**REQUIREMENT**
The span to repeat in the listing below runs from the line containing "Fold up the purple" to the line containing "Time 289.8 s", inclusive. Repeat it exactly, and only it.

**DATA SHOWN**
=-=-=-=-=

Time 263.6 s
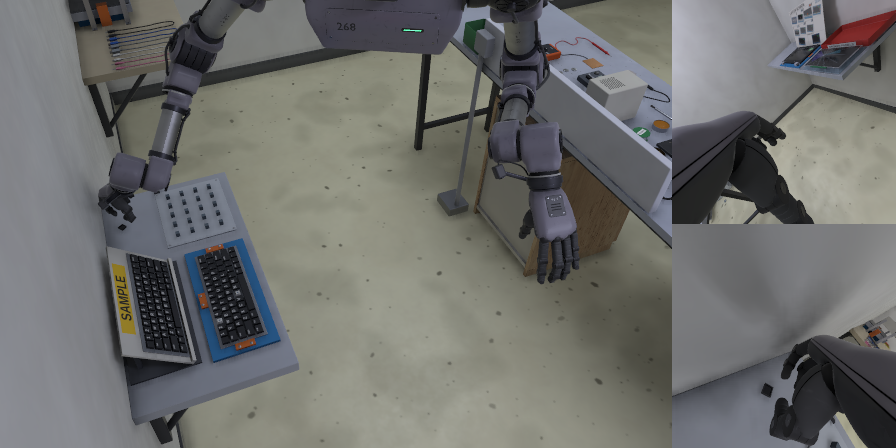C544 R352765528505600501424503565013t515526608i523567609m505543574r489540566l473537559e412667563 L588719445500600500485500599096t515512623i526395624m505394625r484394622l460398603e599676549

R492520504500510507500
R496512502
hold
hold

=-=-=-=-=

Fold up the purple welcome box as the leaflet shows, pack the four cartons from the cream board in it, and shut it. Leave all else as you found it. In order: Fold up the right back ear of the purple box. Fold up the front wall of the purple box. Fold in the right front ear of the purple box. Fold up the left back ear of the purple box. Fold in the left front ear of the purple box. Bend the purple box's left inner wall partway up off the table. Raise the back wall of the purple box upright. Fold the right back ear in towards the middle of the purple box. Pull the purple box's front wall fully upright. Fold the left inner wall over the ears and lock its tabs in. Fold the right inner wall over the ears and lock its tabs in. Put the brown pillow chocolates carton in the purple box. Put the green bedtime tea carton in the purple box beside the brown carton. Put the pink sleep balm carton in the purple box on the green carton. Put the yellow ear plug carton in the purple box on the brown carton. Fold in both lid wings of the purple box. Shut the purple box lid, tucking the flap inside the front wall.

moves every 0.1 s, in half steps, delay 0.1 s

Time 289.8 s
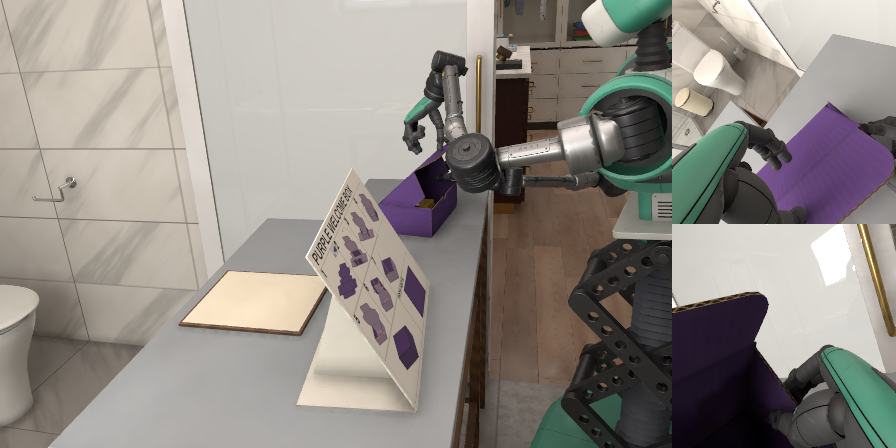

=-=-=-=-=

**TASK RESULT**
Fold up the purple welcome box as the leaflet shows, pack the four cartons from the cream board in it, and shut it. Leave all else as you found it. In order: Fold up the right back ear of the purple box. Fold up the front wall of the purple box. Fold in the right front ear of the purple box. Fold up the left back ear of the purple box. Fold in the left front ear of the purple box. Bend the purple box's left inner wall partway up off the table. Raise the back wall of the purple box upright. Fold the right back ear in towards the middle of the purple box. Pull the purple box's front wall fully upright. Fold the left inner wall over the ears and lock its tabs in. Fold the right inner wall over the ears and lock its tabs in. Put the brown pillow chocolates carton in the purple box. Put the green bedtime tea carton in the purple box beside the brown carton. Put the pink sleep balm carton in the purple box on the green carton. Put the yellow ear plug carton in the purple box on the brown carton. Fold in both lid wings of the purple box. Shut the purple box lid, tucking the flap inside the front wall.

moves every 0.1 s, in half steps, delay 0.1 s

Time 289.8 s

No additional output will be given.